Dante Lucero había nacido un 28 de septiembre de 1937 y con todos esos años vividos se paraba en la puerta con un papelito en la mano para rasparnos la cara y comprobar ruido mediante si nuestra barba de unos pocos días era lo suficientemente larga como para hacernos volver y hacer el recorrido inverso hasta nuestra casa. Rabeaba con los varones más que nada ya que las chicas eran dentro de todo, correctas y ordenadas. No se perdían camino al baño como nosotros ni dejaban la vida en un partido de futbol 5 contra 5 en el patio (bueno, algunas sí). Ellas formaban derechito y no hablaban (bueno, otra vez… algunas sí).
Dante era un amigo y un maestro. Nos defendió ante travesuras, nos contuvo ante retos y festejaba con nosotros por habernos sacado un siete que arañaba el aplazo con bombos y platillos.

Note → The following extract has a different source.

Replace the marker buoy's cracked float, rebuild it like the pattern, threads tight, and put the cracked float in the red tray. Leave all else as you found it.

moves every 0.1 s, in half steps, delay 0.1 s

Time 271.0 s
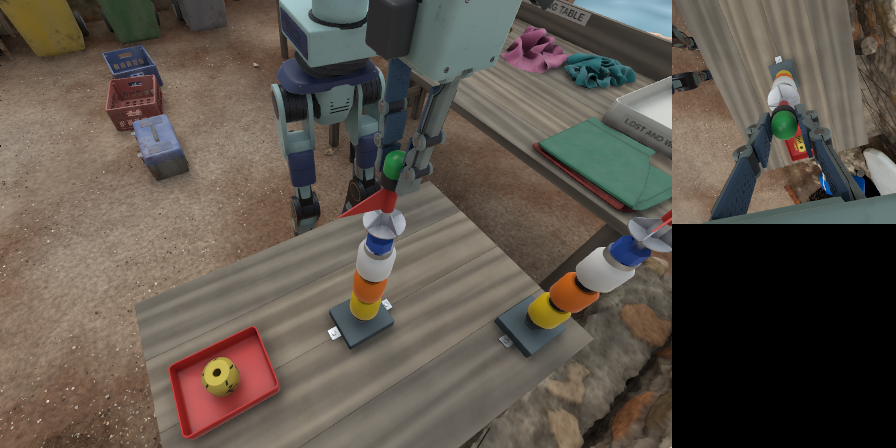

Dante se sentaba con nosotros en el aula, cruzaba su pierna y reía con nosotros en las horas libres, su mano pesada en el hombro de alguien triste le propinaba contención y se convertía para nosotros en un pájaro que volaba alto y protegía a sus pichones ante las faltas que se nos iban de las manos.
Desde que tengo uso de razón lo veía con una guitarra en la mano, con niños y grandes alrededor suyo mirándolo con asombro, respeto y una admiración que se había ganado a base de talento y de una gran comprensión para con sus alumnos que veían en él a un padre más que a un profesor. Formó cantores y personas desde notas musicales y desde papeles en la mano buscando detalles de lunes a viernes en cada varón que entraba a su segunda casa. Papeles que tenían escritos suyos que se le ocurrían en medio de los pasillos o yendo a su casa o antes de dormir.
Un día me mostró uno y me animé a mostrarle los míos, los gritos de hora libre de mis compañeros de curso simularon un poco mis nervios ante lo atrevido de mi accionar, recuerdo que había escrito una historia sobre un leñador que se perdía en el bosque y la noche lo había encontrado sediento, con hambre y asustado buscando la vuelta a su cabaña. Se sentó en mi banco, se colocó sus anteojos y se acomodó a leer de la forma exacta que un escritor quiere que lean sus versos, con atención. Terminó, sonrió, se sacó los anteojos, me miró y me dijo con esa voz entre ronca y milonguera que tenía:
-No dejes de escribir.
Y yo dejé de escribir.
Me hizo falta más Dantes en mi vida, creo que a todos nos hizo y nos hace falta más personas como él, muchas veces perdemos el rumbo y una palmada de esas fuertes que él daba nos hubiese corregido a tiempo. San Francisco fue el lugar que él eligió y que hoy lo extraña cuando una tonada revuela en los patios con parrales llenos de uva o alguna historia de calles descalzas quiere que cuenten su historia. A Dante le llegaban los sueños de los demás y él los convertía en realidad.
Son cerca de las 12 y hay que volver a casa, alguien controla que nos formemos correctamente, que las camisas y los nudos de corbata sigan en el lugar que corresponde y que los guardapolvos blancos mantengan el mismo color.
Dante no nos habla mucho, nos mira y corrige con la mirada. Ávido en elegir sus palabras ante un reto o un festejo, sabía exactamente qué decir y cómo decirlo. Cómo por ejemplo esa vez que le contestó a una madre que quería que le enseñara a tocar la guitarra a su hijo:
– Decile que venga, algo vamos a hacer.
Creo que algo hizo.
Gracias Dante, por ayer, por el hoy y por siempre.